As stated earlier, polymorphism rs4918758 has been reported as a significant marker for heart diseases, especially among Europeans and Russians.7,13,17 However, it is unclear what role it plays in ischemic stroke vulnerability. Additionally, little is known about this genetic variant in Asia, particularly Taiwan. These limitations aside, our findings represent a significant step in identifying the mechanistic basis for ischemic stroke and genotype associations.

As in prior studies,16,18–20 our general model also revealed that atrial fibrillation, diabetes, hyperlipidemia, and hypertension were stronger risk factors for ischemic stroke. Our genotype stratified analysis did not affect these factors, as they remained significantly associated with ischemic stroke risk except for atrial fibrillation and TC/CC genotype combined. Hald et al found that atrial fibrillation is a cause-specific risk factor for ischemic stroke.18 In addition, they observed that women with atrial fibrillation had a higher overall stroke risk than men. In this study, however, we found that men rather than women with atrial fibrillation were more likely to suffer from ischemic strokes. Smoking is a preventable risk factor for stroke.21–23 In this study, we did not find an association between ischemic stroke and smoking. The results of our analysis based on genotypes of rs4918758, however, revealed that smoking individuals with the TT genotype were more likely to suffer an ischemic stroke. In contrast, those with TC/CC appeared to be at lower risk. Older age was a risk factor for ischemic stroke no matter the sex or genotype.
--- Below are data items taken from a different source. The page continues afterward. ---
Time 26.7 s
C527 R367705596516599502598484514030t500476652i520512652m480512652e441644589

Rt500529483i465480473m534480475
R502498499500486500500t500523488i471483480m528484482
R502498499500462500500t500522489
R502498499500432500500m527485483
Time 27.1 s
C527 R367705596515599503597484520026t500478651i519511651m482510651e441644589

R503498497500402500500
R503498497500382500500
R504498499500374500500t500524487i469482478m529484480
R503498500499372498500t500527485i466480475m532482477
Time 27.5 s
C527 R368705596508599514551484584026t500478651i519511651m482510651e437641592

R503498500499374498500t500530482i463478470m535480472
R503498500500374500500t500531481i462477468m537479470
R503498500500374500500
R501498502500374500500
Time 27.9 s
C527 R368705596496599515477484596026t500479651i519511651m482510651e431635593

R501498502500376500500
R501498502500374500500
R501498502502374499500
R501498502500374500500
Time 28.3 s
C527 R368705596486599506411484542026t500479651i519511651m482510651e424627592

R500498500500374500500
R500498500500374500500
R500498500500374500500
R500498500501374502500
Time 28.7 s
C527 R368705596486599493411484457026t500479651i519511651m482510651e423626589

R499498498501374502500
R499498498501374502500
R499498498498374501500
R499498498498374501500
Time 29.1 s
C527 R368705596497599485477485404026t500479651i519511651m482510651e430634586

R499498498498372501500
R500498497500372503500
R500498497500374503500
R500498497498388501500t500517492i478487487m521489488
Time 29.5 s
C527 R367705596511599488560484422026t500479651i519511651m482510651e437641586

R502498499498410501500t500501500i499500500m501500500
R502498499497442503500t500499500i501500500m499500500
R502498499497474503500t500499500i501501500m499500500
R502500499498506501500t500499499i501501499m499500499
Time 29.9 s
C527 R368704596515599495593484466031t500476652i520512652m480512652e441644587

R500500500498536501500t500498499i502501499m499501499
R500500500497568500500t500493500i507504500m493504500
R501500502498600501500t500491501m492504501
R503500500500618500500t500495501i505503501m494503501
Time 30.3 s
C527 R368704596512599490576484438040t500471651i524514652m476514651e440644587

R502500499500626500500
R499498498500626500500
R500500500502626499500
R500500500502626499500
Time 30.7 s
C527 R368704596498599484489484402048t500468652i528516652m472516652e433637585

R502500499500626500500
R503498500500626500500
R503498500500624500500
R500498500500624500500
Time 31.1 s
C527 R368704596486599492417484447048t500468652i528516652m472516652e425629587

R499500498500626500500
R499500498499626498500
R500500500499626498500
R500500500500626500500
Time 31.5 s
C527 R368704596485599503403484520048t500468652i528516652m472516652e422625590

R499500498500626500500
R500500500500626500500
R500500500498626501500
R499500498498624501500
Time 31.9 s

Moreover, we found that ischemic stroke risk was higher among warfarin users even though the ORs were not significant after stratification by sex and genotype. In their study, Tung et al reported higher rates of ischemic stroke in the first 30 days following warfarin initiation.24

Despite these findings, we discuss our study limitations. First, we might have underestimated cases with ischemic stroke considering that TWB did not enroll participants with a severe type of ischemic stroke. Next, rs4918758 has not been specifically linked to ischemic stroke. Historically, this variant has been associated with CHD, which is a potential marker for ischemic stroke. Our findings, however, are preliminary, so functional studies would help to shed more light on them, including the possible mechanisms involved.

Conclusions

In conclusion, our findings indicate that ischemic stroke risk in Taiwanese male and female adults may be explained by rs4918758 of the CYP2C9. Nonetheless, future genome-wide association studies would be required to provide more solid evidence.